乾尚俊当然知道秦云东是为他好,如果出了问题,板子打下来,首先打到的不是秦云东,而是他乾尚俊这个市长。
乾尚俊沉默没有立刻回应,目光看着支架上的设计图纸,像是在重新审视那些他曾经认为是无比正确的选择。
秦云东说完村民的债务和生计问题,见乾尚俊没有反驳,便继续把话题引向了更深一层:
“老乾,我刚才说的是赵家庄村民,接下来咱们再谈一下村里的两万多租客,这又是一个极为棘手的问题。”

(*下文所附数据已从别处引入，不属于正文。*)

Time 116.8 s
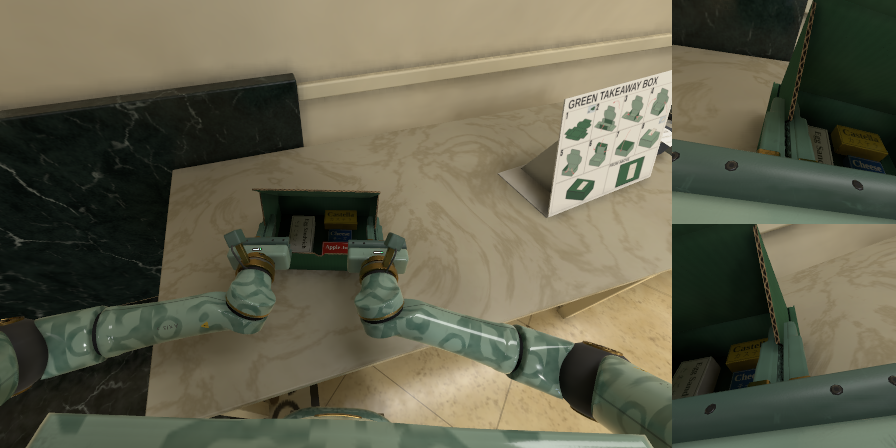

“租客?他们能有什么问题,房子拆迁,他们去别的地方租房就是了。”
乾尚俊一脸茫然地随口问。
“没那么简单。赵家庄五百亩的土地上住了三万多人,村民不到总数的百分之五,剩下的全是外来租户。他们从事的工作大多收入不高,只能接受赵家庄便宜的房租,如果赵家庄拆了,周边的商品房,一个单间至少五六百,他们根本租不起。”
秦云东继续推演,高房租会导致一部分人离开省城。
短时间内也许看不出影响,但时间长了,餐馆招不到洗碗工,小区招不到保洁,商场招不到保安,企业为了招到人,只能提高工资。
城市运行成本可能会因此悄悄上升,而这种上升,最先被普通市民感受到。做决策时,必须要算清楚这笔账。
“再有,赵家庄里面有不少生产型小微企业,生产袜子鞋帽、小五金配件、家用小百货,因为微利经营销路很好,逐渐形成了完整供应链。如果赵家庄拆了,这些小微企业失去了成本优势只能关闭……”
秦云东的话还没有说完,乾尚俊马上插话辩解。
“我知道赵家庄有一批小工厂,涉及从业人员不过是千把人,市府有能力消化吸收,这一点上,我们有充分考虑。”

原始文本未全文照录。